Apparently, and she hadn’t wanted to poke too hard or ask, Mr. Hayward’s birthday was mid-March, and she’d come back toward the last third of the month. Verona had lost track of the days and hadn’t called or anything on the day of, and hadn’t come back with a present. Mr. Hayward had taken it badly, the same night Verona had gotten back.
In the end, that day she’d stopped waiting for Verona to call, had called herself and gone over, it had been lying there for three days. Verona had salvaged the things that hadn’t broken, torn, or been stained by ink or paint, and left even the things that were barely affected or damaged. Then for three days, she had walked on or kicked around the bits that weren’t, including sharp bits of clay. To make a point, or because she couldn’t bear to throw it out or put it back in a place she could look at it. Lucy wasn’t sure, and Verona’s head was a puzzle sometimes.

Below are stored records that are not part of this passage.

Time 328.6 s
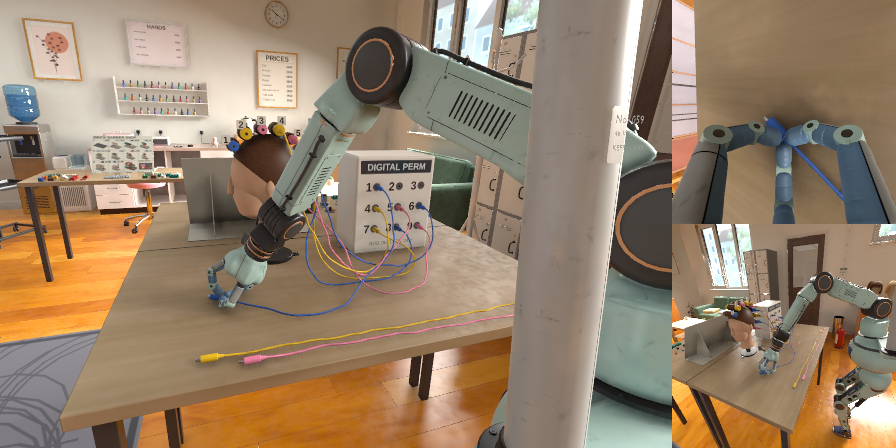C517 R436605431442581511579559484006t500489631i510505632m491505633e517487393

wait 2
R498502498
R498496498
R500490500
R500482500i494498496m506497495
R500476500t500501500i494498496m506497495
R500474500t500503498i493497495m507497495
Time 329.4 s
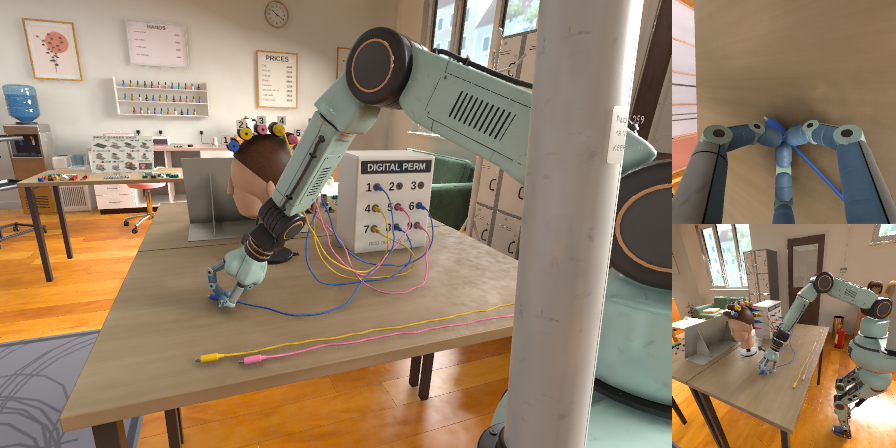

Mr. Hayward had been in the middle of giving Verona the third day of silent treatment, Verona was apparently waiting for him to apologize, and the tension was thick in the air. So Lucy had had Verona over for a straight week. Her mom had managed to get the basics of what had happened out of Verona, and had talked to Verona’s dad.
She’d thought things would be okay after that, had gone with Verona back to her dad’s house, and the mess had still been there. In the end, Lucy had been the one who knelt down to pick up the pieces and clean it up, while Verona sorted out her laundry. Mr. Hayward had looked in while she was dumping stuff into a trash can, and he’d just commented, ‘She can buy art supplies for herself, but she can’t buy a gift.’
It was, to the best of Lucy’s knowledge, the worst he’d done or been. She had told Verona to call her right away if there was ever anything like that again, and Verona had promised to. They hadn’t been forbidden from lying when that promise was made, but she did feel like Verona would keep that promise. She was also pretty sure that Verona’s dad hadn’t apologized or brought it up since. Verona would have mentioned it if he had.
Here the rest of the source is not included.